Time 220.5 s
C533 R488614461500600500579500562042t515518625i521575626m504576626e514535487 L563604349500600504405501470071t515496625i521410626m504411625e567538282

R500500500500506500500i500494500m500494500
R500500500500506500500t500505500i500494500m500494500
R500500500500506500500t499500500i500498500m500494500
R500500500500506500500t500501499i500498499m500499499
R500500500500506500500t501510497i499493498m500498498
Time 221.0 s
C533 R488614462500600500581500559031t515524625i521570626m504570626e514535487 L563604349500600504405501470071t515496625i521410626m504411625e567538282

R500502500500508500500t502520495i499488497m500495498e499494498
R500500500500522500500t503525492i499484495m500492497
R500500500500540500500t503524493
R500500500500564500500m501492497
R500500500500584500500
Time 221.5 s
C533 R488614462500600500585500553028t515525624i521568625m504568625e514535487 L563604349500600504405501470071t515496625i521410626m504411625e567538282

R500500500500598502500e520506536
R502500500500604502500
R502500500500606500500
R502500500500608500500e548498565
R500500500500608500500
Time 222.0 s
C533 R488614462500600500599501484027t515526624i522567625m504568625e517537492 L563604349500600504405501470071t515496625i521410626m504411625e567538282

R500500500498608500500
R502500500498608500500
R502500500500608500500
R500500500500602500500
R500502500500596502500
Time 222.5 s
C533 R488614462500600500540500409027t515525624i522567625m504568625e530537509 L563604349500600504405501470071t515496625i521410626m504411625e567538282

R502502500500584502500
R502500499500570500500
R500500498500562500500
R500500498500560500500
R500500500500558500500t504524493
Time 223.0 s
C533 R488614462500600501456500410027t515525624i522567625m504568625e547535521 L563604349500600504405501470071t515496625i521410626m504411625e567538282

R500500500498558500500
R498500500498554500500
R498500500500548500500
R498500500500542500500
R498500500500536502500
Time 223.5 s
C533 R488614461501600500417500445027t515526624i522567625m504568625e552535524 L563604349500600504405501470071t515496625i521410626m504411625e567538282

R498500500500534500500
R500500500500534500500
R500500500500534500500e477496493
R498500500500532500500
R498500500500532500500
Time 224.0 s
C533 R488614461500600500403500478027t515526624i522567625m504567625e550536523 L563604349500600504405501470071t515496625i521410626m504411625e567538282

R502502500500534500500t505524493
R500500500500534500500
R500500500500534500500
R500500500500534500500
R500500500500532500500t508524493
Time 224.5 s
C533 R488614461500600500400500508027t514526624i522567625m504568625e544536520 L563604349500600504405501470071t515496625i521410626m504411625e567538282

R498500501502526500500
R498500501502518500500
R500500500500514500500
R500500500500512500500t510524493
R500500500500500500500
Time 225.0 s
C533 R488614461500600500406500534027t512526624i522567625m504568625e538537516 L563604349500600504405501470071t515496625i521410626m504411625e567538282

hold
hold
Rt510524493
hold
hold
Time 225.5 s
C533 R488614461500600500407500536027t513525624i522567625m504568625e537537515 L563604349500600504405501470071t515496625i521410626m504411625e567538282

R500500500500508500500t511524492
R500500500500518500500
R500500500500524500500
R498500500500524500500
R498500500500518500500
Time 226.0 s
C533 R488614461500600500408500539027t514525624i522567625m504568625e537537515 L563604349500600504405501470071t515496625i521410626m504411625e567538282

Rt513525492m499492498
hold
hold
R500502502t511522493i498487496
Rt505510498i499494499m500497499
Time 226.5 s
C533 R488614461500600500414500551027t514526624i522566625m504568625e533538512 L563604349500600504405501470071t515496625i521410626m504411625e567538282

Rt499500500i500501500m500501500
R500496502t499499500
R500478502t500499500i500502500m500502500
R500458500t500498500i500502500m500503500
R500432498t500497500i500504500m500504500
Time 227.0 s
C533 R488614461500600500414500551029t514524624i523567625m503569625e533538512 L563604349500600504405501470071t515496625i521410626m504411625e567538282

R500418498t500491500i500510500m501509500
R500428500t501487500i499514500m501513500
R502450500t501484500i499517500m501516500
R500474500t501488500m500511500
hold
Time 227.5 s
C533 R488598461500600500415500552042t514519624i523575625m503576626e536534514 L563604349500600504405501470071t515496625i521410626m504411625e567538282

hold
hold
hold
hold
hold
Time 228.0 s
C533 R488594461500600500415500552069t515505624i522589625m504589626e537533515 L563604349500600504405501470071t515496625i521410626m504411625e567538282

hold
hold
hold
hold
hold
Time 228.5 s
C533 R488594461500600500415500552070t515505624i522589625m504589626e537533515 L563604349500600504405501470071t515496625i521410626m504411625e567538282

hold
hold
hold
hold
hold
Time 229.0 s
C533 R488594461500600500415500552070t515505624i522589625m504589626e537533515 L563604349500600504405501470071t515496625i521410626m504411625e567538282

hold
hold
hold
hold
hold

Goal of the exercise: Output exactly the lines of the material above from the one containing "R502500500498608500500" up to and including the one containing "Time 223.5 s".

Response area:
R502500500498608500500
R502500500500608500500
R500500500500602500500
R500502500500596502500
Time 222.5 s
C533 R488614462500600500540500409027t515525624i522567625m504568625e530537509 L563604349500600504405501470071t515496625i521410626m504411625e567538282

R502502500500584502500
R502500499500570500500
R500500498500562500500
R500500498500560500500
R500500500500558500500t504524493
Time 223.0 s
C533 R488614462500600501456500410027t515525624i522567625m504568625e547535521 L563604349500600504405501470071t515496625i521410626m504411625e567538282

R500500500498558500500
R498500500498554500500
R498500500500548500500
R498500500500542500500
R498500500500536502500
Time 223.5 s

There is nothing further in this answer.